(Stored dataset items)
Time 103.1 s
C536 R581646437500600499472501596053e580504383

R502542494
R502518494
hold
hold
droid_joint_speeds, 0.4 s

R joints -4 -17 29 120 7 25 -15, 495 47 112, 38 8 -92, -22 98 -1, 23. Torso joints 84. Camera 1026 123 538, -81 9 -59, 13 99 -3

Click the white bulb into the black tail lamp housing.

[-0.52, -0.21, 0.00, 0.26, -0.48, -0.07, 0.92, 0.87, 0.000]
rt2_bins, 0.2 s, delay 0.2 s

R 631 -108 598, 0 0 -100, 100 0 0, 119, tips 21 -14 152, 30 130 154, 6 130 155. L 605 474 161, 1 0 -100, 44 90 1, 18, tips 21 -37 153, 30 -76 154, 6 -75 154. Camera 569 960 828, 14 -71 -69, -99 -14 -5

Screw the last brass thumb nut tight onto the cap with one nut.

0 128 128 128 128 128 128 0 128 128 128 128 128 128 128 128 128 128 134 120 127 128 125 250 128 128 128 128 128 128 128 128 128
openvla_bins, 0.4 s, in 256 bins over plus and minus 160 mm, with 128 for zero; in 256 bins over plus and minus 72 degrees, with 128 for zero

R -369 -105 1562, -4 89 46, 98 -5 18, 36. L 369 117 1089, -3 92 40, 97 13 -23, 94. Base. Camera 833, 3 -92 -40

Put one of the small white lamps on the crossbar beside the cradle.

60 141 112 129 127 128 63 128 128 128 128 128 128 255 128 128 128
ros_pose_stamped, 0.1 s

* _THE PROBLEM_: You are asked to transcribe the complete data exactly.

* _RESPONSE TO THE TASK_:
Time 103.1 s
C536 R581646437500600499472501596053e580504383

R502542494
R502518494
hold
hold
droid_joint_speeds, 0.4 s

R joints -4 -17 29 120 7 25 -15, 495 47 112, 38 8 -92, -22 98 -1, 23. Torso joints 84. Camera 1026 123 538, -81 9 -59, 13 99 -3

Click the white bulb into the black tail lamp housing.

[-0.52, -0.21, 0.00, 0.26, -0.48, -0.07, 0.92, 0.87, 0.000]
rt2_bins, 0.2 s, delay 0.2 s

R 631 -108 598, 0 0 -100, 100 0 0, 119, tips 21 -14 152, 30 130 154, 6 130 155. L 605 474 161, 1 0 -100, 44 90 1, 18, tips 21 -37 153, 30 -76 154, 6 -75 154. Camera 569 960 828, 14 -71 -69, -99 -14 -5

Screw the last brass thumb nut tight onto the cap with one nut.

0 128 128 128 128 128 128 0 128 128 128 128 128 128 128 128 128 128 134 120 127 128 125 250 128 128 128 128 128 128 128 128 128
openvla_bins, 0.4 s, in 256 bins over plus and minus 160 mm, with 128 for zero; in 256 bins over plus and minus 72 degrees, with 128 for zero

R -369 -105 1562, -4 89 46, 98 -5 18, 36. L 369 117 1089, -3 92 40, 97 13 -23, 94. Base. Camera 833, 3 -92 -40

Put one of the small white lamps on the crossbar beside the cradle.

60 141 112 129 127 128 63 128 128 128 128 128 128 255 128 128 128
ros_pose_stamped, 0.1 s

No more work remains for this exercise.